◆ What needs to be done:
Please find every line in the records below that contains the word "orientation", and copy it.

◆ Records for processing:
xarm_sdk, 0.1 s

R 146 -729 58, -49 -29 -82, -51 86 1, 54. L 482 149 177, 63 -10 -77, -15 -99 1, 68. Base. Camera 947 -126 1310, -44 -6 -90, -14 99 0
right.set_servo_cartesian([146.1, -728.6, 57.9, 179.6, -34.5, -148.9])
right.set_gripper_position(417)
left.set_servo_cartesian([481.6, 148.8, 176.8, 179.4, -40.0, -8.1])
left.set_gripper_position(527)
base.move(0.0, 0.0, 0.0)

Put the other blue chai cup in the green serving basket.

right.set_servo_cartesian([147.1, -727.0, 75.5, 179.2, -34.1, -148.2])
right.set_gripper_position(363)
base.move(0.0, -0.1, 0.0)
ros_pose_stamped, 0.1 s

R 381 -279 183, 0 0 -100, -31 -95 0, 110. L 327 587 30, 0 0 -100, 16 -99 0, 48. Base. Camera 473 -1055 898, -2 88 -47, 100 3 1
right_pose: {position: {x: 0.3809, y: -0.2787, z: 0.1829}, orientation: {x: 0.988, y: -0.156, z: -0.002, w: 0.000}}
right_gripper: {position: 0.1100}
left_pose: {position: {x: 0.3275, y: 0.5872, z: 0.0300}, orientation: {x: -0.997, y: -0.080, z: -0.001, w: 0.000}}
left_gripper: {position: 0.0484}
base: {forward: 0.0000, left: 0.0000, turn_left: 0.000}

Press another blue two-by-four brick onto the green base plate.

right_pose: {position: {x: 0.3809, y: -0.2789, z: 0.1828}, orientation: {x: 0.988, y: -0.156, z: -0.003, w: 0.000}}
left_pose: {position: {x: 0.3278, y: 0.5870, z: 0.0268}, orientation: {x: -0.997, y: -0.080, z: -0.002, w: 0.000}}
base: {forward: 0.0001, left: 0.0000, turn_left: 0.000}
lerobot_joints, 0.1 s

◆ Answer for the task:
right_pose: {position: {x: 0.3809, y: -0.2787, z: 0.1829}, orientation: {x: 0.988, y: -0.156, z: -0.002, w: 0.000}}
left_pose: {position: {x: 0.3275, y: 0.5872, z: 0.0300}, orientation: {x: -0.997, y: -0.080, z: -0.001, w: 0.000}}
right_pose: {position: {x: 0.3809, y: -0.2789, z: 0.1828}, orientation: {x: 0.988, y: -0.156, z: -0.003, w: 0.000}}
left_pose: {position: {x: 0.3278, y: 0.5870, z: 0.0268}, orientation: {x: -0.997, y: -0.080, z: -0.002, w: 0.000}}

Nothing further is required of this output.